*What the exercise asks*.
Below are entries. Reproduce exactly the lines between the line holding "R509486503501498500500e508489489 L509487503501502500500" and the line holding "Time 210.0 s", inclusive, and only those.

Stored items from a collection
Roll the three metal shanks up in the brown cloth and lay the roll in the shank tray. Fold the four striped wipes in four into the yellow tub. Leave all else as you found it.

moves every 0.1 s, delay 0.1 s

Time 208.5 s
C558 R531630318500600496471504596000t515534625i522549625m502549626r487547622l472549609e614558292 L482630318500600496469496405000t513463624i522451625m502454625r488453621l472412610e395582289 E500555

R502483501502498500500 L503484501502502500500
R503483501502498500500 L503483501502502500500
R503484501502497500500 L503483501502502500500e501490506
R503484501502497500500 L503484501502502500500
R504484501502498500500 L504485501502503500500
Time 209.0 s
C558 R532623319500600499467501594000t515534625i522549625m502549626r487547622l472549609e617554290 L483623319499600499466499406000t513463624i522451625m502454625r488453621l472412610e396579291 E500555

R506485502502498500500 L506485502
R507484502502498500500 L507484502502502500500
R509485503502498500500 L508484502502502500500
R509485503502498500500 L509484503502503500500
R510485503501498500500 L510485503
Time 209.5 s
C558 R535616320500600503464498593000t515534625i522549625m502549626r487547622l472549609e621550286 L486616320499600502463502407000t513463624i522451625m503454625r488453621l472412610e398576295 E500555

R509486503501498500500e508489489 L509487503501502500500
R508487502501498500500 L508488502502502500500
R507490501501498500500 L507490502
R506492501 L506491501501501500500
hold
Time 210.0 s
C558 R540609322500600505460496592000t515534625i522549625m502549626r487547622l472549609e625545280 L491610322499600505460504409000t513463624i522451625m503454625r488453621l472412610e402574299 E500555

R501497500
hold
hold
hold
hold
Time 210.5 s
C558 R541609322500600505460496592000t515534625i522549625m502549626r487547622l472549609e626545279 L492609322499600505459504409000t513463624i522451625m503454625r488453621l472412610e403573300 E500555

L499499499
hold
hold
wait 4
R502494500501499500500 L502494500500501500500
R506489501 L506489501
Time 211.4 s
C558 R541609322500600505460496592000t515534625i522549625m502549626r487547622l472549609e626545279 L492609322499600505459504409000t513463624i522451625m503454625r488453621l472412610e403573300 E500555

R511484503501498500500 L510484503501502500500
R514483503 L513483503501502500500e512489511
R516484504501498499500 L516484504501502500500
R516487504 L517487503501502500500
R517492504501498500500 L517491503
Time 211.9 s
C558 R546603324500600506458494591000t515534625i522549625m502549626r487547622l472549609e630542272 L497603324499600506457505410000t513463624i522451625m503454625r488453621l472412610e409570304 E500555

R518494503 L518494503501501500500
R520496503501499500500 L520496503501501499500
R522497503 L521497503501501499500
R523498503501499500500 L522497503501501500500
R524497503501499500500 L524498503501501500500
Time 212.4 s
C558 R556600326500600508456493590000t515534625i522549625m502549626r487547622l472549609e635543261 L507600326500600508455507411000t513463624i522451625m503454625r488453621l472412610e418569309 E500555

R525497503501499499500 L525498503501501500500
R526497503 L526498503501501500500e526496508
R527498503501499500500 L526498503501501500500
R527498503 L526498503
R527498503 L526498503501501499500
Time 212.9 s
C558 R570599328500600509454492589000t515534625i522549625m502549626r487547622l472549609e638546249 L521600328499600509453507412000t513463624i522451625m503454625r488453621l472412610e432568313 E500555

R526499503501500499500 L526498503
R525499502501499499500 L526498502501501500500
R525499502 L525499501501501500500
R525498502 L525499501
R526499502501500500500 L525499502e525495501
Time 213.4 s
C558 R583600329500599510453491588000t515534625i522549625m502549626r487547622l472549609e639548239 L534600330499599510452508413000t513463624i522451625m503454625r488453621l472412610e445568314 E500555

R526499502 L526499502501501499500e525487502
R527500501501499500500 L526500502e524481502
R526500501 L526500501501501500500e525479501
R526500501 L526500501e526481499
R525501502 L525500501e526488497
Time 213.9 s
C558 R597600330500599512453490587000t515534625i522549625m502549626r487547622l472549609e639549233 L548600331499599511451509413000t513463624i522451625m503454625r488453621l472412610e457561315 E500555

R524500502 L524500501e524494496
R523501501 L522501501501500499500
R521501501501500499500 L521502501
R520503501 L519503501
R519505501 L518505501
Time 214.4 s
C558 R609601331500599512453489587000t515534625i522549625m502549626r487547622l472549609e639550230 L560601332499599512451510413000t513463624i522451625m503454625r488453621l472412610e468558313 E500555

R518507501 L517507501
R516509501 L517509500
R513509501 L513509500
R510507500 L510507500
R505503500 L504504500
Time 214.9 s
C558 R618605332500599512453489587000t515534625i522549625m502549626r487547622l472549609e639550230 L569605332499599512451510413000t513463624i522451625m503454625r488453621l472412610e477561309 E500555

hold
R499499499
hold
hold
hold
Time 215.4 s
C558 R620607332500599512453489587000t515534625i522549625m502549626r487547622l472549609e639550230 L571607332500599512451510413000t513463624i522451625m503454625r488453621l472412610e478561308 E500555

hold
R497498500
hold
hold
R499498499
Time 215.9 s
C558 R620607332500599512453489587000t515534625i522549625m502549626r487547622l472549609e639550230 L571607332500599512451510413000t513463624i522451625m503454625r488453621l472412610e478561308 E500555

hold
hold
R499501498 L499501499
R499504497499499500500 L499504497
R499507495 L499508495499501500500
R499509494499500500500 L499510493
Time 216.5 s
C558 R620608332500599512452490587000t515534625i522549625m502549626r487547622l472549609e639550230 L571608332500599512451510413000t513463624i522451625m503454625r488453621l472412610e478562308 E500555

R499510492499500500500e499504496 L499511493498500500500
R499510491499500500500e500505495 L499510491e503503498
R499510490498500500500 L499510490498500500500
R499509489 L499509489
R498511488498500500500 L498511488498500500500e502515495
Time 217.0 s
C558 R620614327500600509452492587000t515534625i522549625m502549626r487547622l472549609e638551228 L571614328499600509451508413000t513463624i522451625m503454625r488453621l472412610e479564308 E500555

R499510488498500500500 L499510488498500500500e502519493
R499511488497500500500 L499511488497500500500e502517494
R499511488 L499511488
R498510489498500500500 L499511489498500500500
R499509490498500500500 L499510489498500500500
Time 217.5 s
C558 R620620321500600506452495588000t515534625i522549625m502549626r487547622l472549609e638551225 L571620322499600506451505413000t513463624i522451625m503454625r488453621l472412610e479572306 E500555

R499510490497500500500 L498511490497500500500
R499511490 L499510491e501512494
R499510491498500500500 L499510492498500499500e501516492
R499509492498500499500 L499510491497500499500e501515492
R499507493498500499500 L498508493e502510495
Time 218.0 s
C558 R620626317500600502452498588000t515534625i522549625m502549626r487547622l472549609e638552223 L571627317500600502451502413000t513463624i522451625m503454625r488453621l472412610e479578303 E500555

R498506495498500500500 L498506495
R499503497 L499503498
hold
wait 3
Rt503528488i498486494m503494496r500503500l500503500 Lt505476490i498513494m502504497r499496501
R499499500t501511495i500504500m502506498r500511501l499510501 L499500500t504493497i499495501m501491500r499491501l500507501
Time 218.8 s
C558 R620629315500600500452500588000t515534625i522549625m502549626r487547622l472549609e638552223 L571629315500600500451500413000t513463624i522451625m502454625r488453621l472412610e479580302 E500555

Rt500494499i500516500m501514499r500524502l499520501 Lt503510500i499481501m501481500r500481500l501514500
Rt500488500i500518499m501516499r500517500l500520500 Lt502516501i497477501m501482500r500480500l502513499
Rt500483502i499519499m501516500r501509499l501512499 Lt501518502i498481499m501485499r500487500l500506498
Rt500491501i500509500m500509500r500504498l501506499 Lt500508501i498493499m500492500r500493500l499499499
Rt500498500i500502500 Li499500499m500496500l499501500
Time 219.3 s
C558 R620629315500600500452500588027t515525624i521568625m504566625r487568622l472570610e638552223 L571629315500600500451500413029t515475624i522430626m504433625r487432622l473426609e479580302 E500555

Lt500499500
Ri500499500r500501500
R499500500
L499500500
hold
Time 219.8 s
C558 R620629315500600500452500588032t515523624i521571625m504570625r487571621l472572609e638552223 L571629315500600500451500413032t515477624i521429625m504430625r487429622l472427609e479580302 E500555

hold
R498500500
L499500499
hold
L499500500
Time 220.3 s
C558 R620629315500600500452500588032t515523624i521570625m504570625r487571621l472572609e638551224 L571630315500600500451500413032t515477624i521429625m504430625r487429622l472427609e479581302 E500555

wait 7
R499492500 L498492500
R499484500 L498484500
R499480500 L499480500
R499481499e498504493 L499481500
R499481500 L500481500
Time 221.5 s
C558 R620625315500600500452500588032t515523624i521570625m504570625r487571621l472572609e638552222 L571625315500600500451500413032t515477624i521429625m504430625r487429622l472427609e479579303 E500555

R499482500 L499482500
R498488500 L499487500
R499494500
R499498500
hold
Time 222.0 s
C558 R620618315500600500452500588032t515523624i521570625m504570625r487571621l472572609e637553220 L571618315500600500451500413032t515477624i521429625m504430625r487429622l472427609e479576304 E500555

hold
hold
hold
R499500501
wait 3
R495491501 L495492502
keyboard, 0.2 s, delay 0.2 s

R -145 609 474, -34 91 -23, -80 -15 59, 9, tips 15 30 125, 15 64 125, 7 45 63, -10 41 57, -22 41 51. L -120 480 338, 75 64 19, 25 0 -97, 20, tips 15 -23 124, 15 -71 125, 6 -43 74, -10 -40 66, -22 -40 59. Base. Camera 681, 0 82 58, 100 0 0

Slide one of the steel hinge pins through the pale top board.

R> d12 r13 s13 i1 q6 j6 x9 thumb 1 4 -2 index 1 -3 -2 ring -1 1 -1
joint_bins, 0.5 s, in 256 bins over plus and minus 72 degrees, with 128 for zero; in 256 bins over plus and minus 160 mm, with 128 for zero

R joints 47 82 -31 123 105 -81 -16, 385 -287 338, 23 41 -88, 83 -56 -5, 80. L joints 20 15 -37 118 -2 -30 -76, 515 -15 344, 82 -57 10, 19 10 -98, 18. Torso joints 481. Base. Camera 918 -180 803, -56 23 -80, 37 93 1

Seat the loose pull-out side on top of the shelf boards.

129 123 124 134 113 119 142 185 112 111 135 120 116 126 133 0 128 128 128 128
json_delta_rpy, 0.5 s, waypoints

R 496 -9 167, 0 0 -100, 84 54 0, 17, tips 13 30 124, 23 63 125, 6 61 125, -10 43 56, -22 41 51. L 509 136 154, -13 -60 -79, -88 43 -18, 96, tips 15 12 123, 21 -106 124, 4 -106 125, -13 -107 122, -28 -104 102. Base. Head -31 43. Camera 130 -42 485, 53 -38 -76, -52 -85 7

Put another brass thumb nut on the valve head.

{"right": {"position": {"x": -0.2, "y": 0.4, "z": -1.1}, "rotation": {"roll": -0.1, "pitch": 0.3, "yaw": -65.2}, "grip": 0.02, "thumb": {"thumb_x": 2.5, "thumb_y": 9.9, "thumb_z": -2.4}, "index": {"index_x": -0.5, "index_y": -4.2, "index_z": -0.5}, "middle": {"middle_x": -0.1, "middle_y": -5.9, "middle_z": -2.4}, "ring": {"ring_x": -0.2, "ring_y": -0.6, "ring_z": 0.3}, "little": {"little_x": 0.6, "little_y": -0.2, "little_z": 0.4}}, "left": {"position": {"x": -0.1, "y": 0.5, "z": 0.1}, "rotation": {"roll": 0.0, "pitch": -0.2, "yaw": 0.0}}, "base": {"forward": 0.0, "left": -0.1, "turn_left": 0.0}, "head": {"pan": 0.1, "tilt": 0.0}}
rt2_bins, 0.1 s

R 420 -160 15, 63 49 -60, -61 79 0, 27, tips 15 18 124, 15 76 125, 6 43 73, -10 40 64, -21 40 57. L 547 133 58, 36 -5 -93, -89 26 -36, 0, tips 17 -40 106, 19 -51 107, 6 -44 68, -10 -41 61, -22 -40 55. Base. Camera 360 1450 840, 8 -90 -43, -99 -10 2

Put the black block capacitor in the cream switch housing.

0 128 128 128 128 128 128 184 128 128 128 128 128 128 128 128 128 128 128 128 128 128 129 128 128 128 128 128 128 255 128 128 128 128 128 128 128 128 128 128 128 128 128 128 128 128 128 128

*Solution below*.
R509486503501498500500e508489489 L509487503501502500500
R508487502501498500500 L508488502502502500500
R507490501501498500500 L507490502
R506492501 L506491501501501500500
hold
Time 210.0 s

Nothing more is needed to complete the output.